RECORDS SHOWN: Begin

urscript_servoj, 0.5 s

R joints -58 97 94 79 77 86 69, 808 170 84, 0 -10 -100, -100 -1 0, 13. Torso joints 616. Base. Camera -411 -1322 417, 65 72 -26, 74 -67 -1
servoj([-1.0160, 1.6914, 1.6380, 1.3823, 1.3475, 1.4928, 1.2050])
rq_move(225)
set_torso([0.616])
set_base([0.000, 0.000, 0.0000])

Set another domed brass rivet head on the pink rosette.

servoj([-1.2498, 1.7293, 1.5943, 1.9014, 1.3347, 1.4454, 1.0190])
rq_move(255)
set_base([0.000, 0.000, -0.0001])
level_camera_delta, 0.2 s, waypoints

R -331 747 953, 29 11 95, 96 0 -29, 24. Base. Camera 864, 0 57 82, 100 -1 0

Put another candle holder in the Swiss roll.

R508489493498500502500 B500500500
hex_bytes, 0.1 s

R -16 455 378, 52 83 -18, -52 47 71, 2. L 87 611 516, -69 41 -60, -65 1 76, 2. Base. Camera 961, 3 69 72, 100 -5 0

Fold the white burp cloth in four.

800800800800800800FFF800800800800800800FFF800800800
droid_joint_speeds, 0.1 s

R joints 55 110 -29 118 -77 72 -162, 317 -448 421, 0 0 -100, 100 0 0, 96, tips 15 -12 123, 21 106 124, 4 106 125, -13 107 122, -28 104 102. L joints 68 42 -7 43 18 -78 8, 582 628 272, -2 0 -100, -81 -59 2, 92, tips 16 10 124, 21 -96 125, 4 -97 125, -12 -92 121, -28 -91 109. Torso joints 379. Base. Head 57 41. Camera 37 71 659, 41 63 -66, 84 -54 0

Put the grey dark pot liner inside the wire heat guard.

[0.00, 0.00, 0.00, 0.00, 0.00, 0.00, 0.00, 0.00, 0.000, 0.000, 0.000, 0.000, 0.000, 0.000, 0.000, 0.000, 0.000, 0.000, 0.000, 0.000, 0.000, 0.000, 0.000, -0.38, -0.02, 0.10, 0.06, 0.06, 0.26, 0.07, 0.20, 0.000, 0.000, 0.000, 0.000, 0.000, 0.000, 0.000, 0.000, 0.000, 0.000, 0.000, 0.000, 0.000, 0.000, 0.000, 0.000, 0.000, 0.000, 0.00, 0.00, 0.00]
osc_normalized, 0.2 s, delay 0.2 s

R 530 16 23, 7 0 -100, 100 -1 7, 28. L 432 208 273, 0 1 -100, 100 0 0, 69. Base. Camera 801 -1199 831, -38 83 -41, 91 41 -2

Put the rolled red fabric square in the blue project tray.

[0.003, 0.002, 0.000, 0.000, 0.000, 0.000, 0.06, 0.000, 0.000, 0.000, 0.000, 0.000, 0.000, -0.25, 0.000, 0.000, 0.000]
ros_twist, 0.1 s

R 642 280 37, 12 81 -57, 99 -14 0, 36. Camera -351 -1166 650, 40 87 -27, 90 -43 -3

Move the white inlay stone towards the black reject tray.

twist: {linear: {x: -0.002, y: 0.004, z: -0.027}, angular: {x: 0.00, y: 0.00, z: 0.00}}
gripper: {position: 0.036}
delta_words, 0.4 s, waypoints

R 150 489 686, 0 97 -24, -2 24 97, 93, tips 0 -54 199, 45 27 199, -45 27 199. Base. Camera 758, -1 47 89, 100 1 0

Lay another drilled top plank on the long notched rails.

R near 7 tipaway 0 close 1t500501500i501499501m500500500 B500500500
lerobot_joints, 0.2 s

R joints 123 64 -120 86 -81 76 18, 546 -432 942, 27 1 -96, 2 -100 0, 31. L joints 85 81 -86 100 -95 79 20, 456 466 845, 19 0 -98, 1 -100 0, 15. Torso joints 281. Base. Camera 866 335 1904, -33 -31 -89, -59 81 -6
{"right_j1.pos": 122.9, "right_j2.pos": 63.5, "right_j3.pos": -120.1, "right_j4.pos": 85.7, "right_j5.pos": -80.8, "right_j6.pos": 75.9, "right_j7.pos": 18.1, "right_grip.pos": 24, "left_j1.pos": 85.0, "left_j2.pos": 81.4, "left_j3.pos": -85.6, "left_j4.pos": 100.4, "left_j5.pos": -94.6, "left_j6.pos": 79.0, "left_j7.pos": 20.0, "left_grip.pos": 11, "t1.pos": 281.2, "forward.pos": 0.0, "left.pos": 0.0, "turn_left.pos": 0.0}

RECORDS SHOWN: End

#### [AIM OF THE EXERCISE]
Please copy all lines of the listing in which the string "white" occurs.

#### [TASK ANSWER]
Fold the white burp cloth in four.
Move the white inlay stone towards the black reject tray.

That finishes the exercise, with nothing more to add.